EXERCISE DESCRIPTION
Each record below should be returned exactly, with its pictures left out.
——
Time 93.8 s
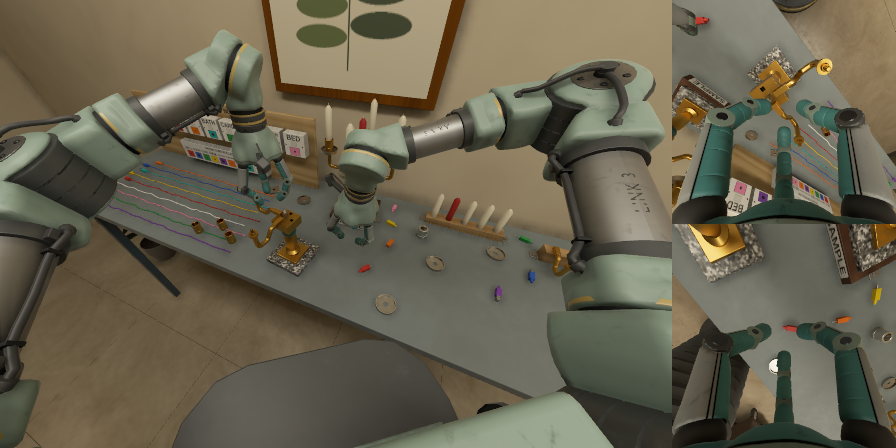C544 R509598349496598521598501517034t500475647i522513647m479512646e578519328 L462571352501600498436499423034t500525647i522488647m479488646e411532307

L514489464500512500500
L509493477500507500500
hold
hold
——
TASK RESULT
Time 93.8 s
C544 R509598349496598521598501517034t500475647i522513647m479512646e578519328 L462571352501600498436499423034t500525647i522488647m479488646e411532307

L514489464500512500500
L509493477500507500500
hold
hold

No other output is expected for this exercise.